Mock duck

When I’m sick, but not bedridden, I tend to crave Chinese food. Not greasy chow mein and sweet and sour pork, but hot, broth-based soups and plates of lightly cooked vegetables, bean curd and rice. Few foods seem more medicinal at these times, and have you ever noticed how elusive a handsome serving of respectfully treated vegetables can be at most non-Asian restaurants? Too many American restaurants treat vegetables as a kind of obligatory afterthought, and you end up with a pile of mushy broccoli soaked in butter off to the side of your plate, or you get a salad coated in oil and spiked with some sort of meat and cheese. OK, I’m generalizing, but still, where else can you get a heaping platter of bok choy or broccoli or snow peas or asparagus?
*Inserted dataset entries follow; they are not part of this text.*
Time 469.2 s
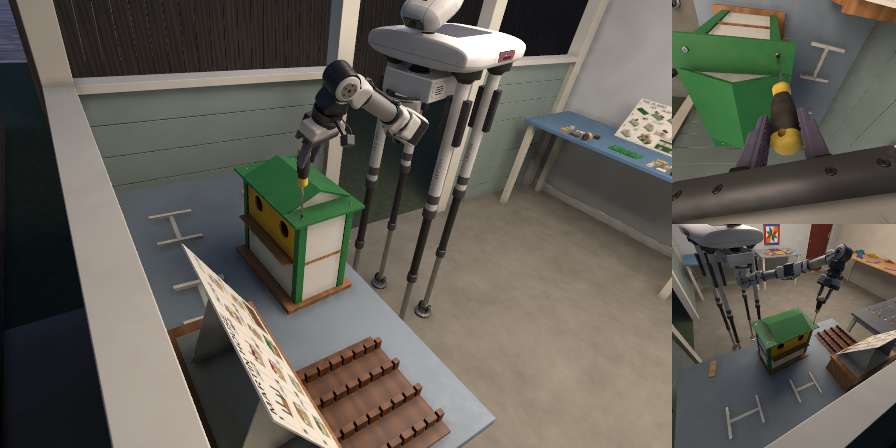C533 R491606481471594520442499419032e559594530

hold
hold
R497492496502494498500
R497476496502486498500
So, being sick but not bedridden, I went out to Shanghai Garden. What sets this place apart from some of the other Chinese places around is its stated focus on vegetarian dishes. This is not the kind of meat-is-disgusting vegetarianism currently common, but rather the ancient Buddhist meat-tastes-great-but-I-can’t-eat-it-because-Buddha-says-so variety. In other words, many of the vegetarian dishes feature that somewhat bizarre Chinese creation: imitation meat. This stuff is cool, though. I once saw it being made. I understand that it’s often made with wheat gluten, but what I saw was made from, basically, tofu scum. At the top of a large pot in which tofu was cooking, a layer of residual protein had formed. The chef lifted a huge circle of scum off the top, intact, and folded it into a large, thick rectangle. After it set a bit and became tacky, he chopped it into “meat” niblet-sized pieces and stir-fried it to brown it and set its shape. He called the end product “mock duck.” However, how one distinguishes from mock duck and the mock pork or chicken at Shanghai Garden, I’m still trying to work out.
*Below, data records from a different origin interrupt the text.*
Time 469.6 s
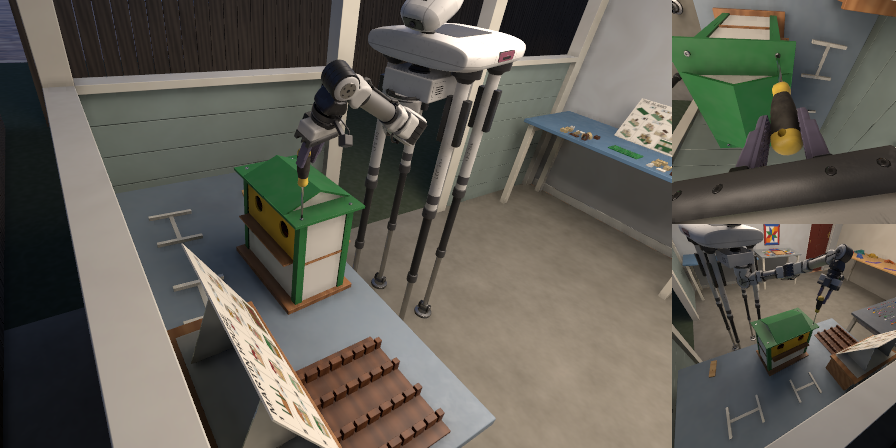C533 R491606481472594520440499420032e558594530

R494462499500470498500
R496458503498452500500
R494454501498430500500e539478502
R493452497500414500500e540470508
Anyway, I went out imagining things such as Shanghai Garden’s great mustard greens in ginger sauce ($5.75), kung pao imitation chicken ($7.00), and spinach and tofu soup ($4.25). On arriving, however, I was intrigued by something I hadn’t noticed before—the China dinner ($9.75 per person). This usurped my interest in the vegetarian items, and basically put my intentions of eating healthfully on the back burner, because the description read, “For the adventurous diner, leave it to our chefs who will delight your taste.” How could I pass up this challenge?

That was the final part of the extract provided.